Complete the following steps to connect a Exist Volume:

Navigate to Compute page.
Navigate to Volumes tab.
Click Add Volume.
Select Connect Volume from the drop-down list.
Provide the relevant Specifications:
- Storage Class: Title of the storage class to create New Volume inside it.
- Claim name (from Kubernetes)
- Volume Name: Name of the New Volume.
- Cluster: Cluster to create Storage class on ("Default" unless otherwise specified).
Click the Connect button. The AI Studio software connects the exists Volume to the selected Kubernetes cluster under specified Storage Class.
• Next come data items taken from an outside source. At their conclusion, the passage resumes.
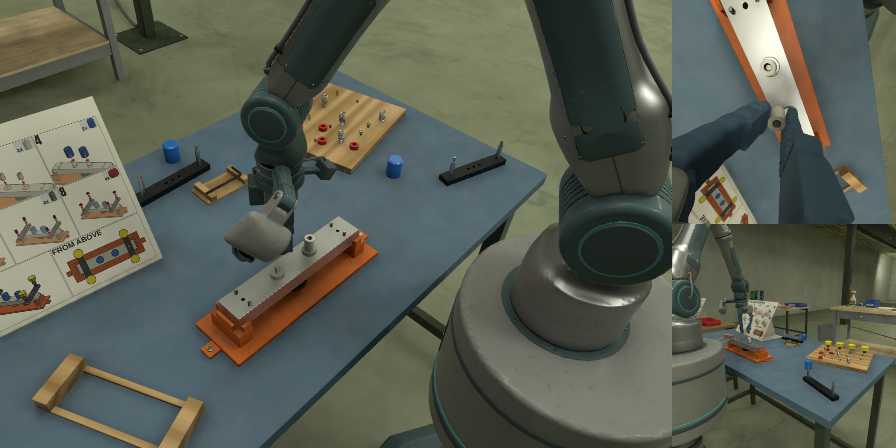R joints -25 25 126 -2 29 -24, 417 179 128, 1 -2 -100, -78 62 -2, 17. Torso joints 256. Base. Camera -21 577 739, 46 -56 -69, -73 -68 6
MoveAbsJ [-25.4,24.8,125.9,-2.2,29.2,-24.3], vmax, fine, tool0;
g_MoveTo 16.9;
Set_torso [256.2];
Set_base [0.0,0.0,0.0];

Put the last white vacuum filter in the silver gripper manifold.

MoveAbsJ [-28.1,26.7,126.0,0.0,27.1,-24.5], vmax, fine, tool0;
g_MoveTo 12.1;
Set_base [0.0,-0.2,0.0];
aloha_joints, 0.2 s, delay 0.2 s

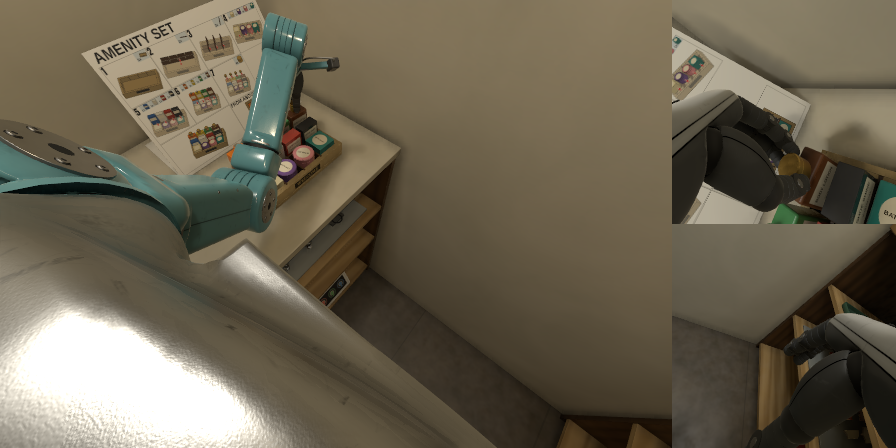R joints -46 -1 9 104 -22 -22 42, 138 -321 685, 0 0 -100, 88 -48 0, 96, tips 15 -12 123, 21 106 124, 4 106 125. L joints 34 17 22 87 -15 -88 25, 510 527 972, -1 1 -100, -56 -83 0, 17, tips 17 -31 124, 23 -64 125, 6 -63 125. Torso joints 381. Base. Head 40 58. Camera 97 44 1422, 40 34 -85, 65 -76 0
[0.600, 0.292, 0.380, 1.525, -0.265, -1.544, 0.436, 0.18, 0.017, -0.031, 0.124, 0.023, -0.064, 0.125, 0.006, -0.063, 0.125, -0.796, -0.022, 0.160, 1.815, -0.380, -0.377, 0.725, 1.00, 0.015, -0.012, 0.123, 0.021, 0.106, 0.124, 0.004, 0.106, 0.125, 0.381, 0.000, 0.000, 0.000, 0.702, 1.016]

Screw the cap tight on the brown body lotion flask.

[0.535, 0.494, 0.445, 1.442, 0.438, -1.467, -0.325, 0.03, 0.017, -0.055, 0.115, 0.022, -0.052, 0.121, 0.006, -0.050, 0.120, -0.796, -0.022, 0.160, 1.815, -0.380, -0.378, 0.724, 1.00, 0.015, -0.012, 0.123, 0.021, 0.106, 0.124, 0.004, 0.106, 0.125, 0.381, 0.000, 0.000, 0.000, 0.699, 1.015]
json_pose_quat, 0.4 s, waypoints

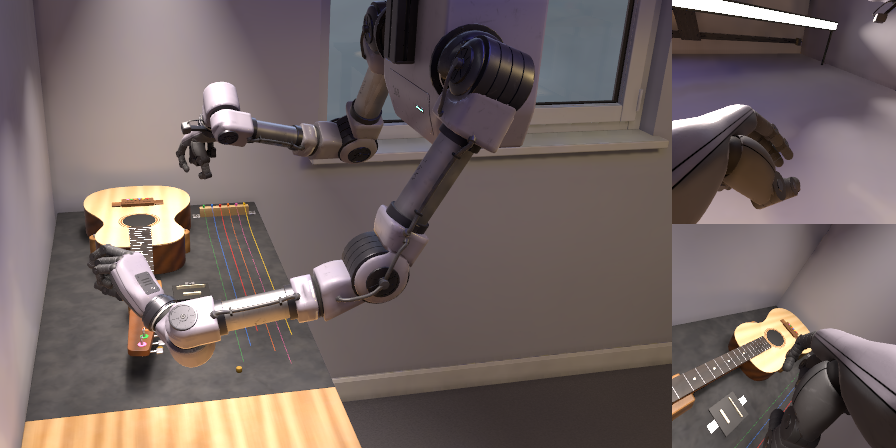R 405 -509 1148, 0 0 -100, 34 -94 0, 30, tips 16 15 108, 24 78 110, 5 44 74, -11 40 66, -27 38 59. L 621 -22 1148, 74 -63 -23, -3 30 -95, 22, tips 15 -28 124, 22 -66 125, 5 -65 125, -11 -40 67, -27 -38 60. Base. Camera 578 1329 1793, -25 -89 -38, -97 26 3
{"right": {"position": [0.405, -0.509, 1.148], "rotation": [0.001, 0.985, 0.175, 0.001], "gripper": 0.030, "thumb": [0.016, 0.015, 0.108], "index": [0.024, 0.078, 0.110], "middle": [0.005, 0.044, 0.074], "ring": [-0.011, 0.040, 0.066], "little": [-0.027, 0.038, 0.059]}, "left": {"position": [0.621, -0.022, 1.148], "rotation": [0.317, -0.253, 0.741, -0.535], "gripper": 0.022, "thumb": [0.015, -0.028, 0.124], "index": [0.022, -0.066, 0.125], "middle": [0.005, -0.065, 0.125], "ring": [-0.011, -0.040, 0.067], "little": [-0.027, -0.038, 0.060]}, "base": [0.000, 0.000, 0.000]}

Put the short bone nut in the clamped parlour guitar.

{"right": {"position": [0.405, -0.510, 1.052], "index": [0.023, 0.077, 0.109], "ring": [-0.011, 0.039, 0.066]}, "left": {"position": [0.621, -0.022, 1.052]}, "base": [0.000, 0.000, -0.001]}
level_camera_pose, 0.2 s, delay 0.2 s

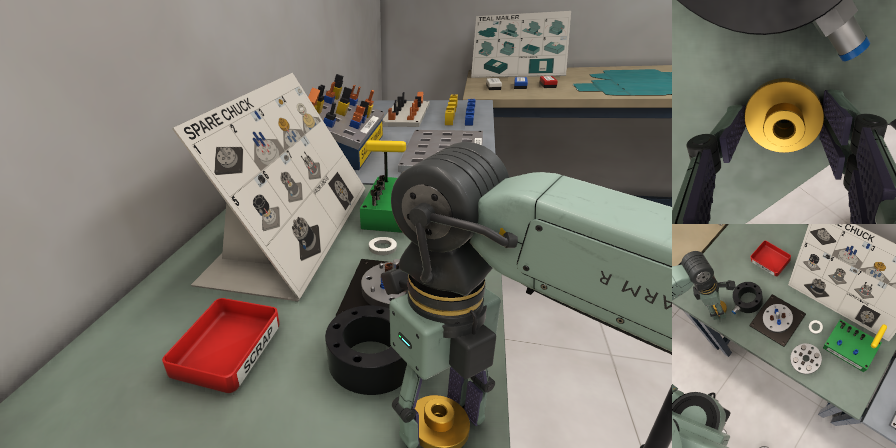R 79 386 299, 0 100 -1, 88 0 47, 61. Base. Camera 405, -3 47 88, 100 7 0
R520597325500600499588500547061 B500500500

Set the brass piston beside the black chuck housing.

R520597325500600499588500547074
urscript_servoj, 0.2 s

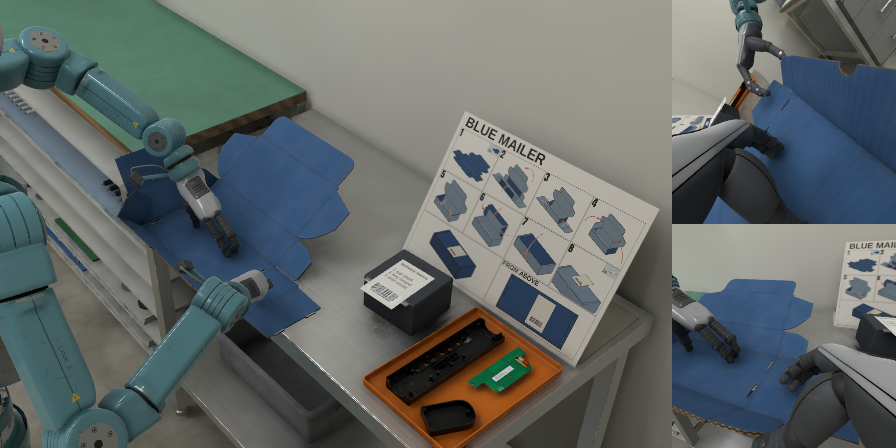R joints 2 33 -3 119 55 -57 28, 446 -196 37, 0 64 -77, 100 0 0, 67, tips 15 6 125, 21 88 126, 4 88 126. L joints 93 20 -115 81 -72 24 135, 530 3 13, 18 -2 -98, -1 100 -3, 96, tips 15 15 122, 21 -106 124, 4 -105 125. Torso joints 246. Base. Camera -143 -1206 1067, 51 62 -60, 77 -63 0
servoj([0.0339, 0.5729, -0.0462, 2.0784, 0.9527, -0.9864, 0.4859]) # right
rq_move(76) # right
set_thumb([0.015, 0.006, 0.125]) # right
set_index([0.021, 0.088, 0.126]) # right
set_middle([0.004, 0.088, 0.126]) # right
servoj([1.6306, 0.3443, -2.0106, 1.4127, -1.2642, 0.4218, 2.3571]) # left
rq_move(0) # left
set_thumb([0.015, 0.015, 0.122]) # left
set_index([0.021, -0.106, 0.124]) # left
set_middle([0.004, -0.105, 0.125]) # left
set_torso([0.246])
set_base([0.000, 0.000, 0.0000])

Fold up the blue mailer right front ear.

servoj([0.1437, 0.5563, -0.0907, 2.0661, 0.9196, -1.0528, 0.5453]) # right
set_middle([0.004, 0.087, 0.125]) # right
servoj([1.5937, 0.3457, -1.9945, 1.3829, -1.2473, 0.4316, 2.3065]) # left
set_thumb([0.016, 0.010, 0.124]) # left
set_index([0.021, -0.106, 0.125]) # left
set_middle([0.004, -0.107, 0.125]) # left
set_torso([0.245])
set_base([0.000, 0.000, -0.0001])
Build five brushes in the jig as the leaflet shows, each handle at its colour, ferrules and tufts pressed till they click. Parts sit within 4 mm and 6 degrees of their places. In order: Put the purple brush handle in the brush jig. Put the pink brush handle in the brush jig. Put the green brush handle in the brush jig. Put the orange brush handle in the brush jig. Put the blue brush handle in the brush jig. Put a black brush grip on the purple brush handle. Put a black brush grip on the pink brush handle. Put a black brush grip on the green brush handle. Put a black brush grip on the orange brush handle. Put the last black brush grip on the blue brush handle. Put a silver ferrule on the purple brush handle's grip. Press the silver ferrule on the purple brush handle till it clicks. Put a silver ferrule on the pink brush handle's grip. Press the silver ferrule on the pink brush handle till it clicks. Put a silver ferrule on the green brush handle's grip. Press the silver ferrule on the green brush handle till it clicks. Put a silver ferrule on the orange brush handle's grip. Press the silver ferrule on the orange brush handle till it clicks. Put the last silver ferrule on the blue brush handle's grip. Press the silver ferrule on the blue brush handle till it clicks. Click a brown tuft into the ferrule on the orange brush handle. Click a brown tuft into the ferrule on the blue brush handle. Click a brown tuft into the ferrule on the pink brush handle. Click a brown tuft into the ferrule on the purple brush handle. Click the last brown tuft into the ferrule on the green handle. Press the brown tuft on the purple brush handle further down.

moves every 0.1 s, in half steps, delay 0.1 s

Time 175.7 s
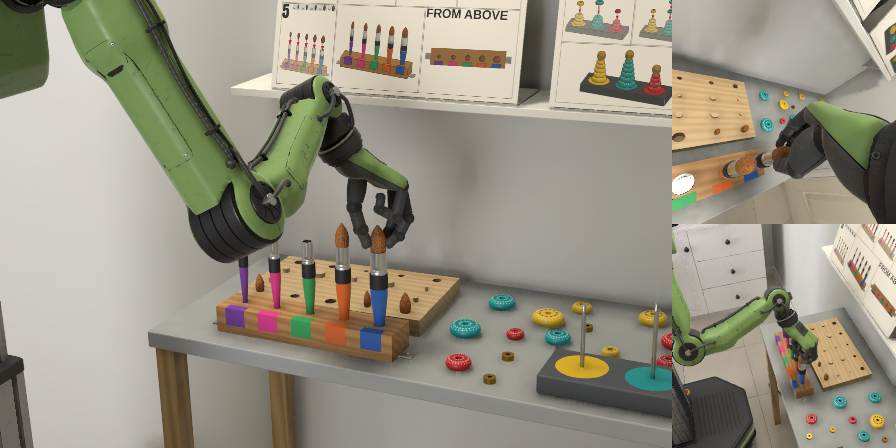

# Advanced Volumes Additions to Jobs

# At Workspace or Experiment startup

When starting a Workspace or an Experiment from the UI, use the Volume selector to add Volume:

Click Start a Workspace or New Experiment and provide the relevant details in the displayed panel.
Select the Volume to add it to the the Workspace or Experiment from the drop-down list.
Click Start Workspace or Run to startup.

# Compute Resources

In AI Studio, Kubernetes clusters are categorized as compute resources. The platform provides seamless integration with these clusters, enabling users to efficiently utilize their nodes. An organization can connect multiple Kubernetes clusters for enhanced resource management.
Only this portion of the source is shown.